- Chicago futures have been back-and-forth with profit taking pushing wheat to trade both sides of unchanged while corn/soybeans hold in the green. The volume of trade has been strong with fund interest key to buy the early day break. Prices are rising at midday with wheat prices turning back higher.
- In demand led bull markets, spreads/cash basis should be gaining daily, but the soybean/corn nearby spreads have been weakening in recent trade. Yet, world cash corn, soybean and wheat futures spreads have been holding strong which is underpinning Chicago. The world cash market must show weakness for any Chicago futures break to be sustained. For now, Chicago is struggling with large net fund length, slowing Chinese demand for US soybeans, and difficulty in assessing the 2021 impact of reduced Russian wheat production.

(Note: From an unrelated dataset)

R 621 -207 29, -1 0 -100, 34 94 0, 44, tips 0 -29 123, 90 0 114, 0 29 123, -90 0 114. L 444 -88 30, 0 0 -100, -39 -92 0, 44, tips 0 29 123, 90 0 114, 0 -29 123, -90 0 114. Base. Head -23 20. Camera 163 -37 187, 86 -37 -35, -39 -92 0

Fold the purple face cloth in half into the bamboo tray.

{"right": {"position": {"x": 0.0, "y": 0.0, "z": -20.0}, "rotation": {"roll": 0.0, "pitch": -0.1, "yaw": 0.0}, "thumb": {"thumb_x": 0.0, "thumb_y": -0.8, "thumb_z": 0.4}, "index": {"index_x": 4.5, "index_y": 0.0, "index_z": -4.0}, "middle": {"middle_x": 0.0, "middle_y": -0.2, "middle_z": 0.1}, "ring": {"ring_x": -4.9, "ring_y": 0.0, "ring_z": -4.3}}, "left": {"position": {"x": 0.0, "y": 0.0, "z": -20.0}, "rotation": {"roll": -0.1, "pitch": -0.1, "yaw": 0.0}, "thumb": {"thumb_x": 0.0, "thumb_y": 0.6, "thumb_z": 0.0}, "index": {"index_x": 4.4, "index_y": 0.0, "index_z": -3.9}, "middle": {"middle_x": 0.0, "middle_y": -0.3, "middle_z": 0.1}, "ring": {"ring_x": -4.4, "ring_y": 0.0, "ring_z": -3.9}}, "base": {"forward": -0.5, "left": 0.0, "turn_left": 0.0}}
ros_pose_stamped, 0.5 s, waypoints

- Wide ranging and volatile Chicago markets are expected in coming weeks, with any break dependent on rains returning for Russian winter wheat and S American crop areas. We see the chance for rain as favourable for S America with the Russian forecast returning to an arid trend. Non-US weather gains in importance in the trading sessions that lie ahead.
- Chicago brokers estimate that funds have bought 1,600 contracts of corn and 3,900 contracts of soybeans, while selling 2,200 contracts of wheat. In the products, funds have sold 5,200 contracts of soyoil and buying 3,200 contracts of soymeal. Fund managers were sellers after the 8:30 morning reopening with modest demand pulling prices higher into midday. On the rallies, cash sales of US corn and soybeans are said to be robust.

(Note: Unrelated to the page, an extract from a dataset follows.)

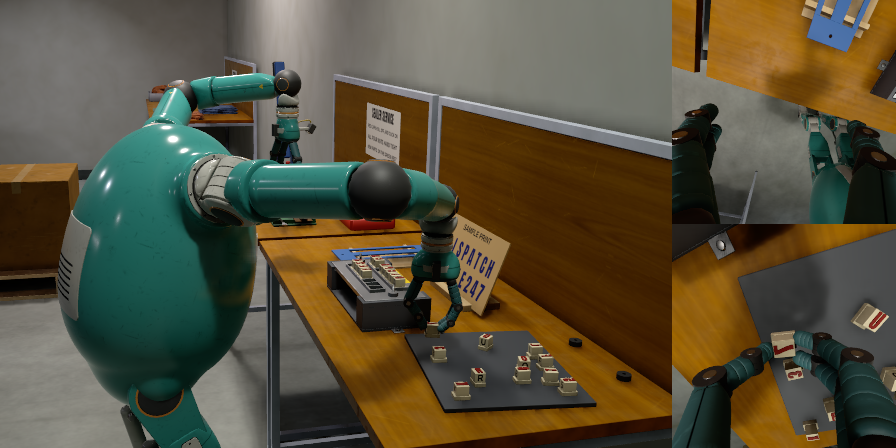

- FAS reported the sale of 123,000 mt of US corn to Mexico and another 345,000 mt to either Mexico, Japan or China. Most see Mexico as needing forward coverage of US corn and are willing to advance their purchase pace on breaks.
- There has been widespread talk about Brazil’s drop in import tariffs (8%) for corn/soybeans for cargoes before 2021. US exporters report that there is elevation or loadout capacity available beyond the second week of December, but that vessels arriving and off-loading in Brazilian ports before December 31 makes the calculation tight. A few US soybean cargoes may sell to Brazil, but there are 3 boats that are loading in Uruguay and destined for Brazil. The US will see modest Brazilian demand due to limited US Gulf elevation availability
- The GFS’s Black Sea weather forecast is arid at midday. Light scattered showers are offered over the next 24 hours with rainfall amounts forecast to be less than 0.4″ and coverage of the area being no better than 30%. Warm/dry weather conditions follow into late October.

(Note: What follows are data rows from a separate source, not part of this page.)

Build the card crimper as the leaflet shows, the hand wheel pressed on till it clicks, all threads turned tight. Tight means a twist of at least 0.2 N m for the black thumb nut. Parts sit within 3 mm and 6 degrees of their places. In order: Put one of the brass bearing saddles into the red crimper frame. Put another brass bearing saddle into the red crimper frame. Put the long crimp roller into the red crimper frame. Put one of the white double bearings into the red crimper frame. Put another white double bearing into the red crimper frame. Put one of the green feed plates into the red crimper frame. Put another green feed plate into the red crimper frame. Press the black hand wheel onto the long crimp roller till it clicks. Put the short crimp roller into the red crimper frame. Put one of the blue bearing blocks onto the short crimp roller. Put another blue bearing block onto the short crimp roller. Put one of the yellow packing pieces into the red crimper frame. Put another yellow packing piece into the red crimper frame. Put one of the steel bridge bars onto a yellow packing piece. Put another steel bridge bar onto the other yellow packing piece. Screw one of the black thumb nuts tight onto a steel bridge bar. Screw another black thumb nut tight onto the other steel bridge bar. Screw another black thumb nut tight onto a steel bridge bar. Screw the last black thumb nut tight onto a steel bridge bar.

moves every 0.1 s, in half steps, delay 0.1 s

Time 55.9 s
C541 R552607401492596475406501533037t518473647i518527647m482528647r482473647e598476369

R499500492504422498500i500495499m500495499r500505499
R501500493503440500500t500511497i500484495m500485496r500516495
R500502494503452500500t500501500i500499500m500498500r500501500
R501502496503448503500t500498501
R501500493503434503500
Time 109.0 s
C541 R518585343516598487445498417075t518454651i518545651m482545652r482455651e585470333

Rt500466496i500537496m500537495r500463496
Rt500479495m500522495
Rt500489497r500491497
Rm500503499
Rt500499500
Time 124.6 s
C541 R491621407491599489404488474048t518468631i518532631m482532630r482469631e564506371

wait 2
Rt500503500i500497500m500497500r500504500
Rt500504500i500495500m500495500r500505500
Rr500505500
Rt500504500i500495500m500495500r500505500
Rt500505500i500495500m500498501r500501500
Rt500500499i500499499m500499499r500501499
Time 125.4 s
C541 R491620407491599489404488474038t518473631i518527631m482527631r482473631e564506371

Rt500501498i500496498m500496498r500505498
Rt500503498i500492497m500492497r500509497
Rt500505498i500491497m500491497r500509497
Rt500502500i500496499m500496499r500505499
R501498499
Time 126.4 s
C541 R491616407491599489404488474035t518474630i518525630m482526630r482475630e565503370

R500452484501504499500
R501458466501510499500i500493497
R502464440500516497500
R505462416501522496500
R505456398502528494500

- The Brazilian weather forecast is increasing rainfall totals for N Brazil. The midday model continues a trend that calls for needed soaking rainfall to start this weekend and persist into early November.
- Paris wheat futures hit a new rally high and on a continuation spot futures chart have exceeded the May high at €209.50/mt.
- The midday GFS weather forecast is wetter across the Eastern Midwest over the next 10 days. Moisture-equivalent totals in excess of 1″ will be confined to IL, IN and OH. 4-10″ of snow falls across the Dakotas and MN. The forecast stays cold for another 2 weeks with just a few spits of moisture for Plain’s HRW wheat. The cold/wet weather will slow the remaining 2020 Midwest corn and soybean harvest.
- Rising world wheat/corn fob cash prices has stimulated the morning Chicago rally. The Russian Government is claiming that it looking at increasing domestic wheat stores (2-4 months of demand) without suggesting it would impact 2020/21 wheat export availability. The Russian Government continues to look for ways to control domestic wheat storage. Clarification from the Russian ag ministry is awaited. We maintain a view that improving S American weather will produce a Chicago correction in late October or November that offers a new purchase opportunity. For now, don’t chase Chicago rallies or breaks.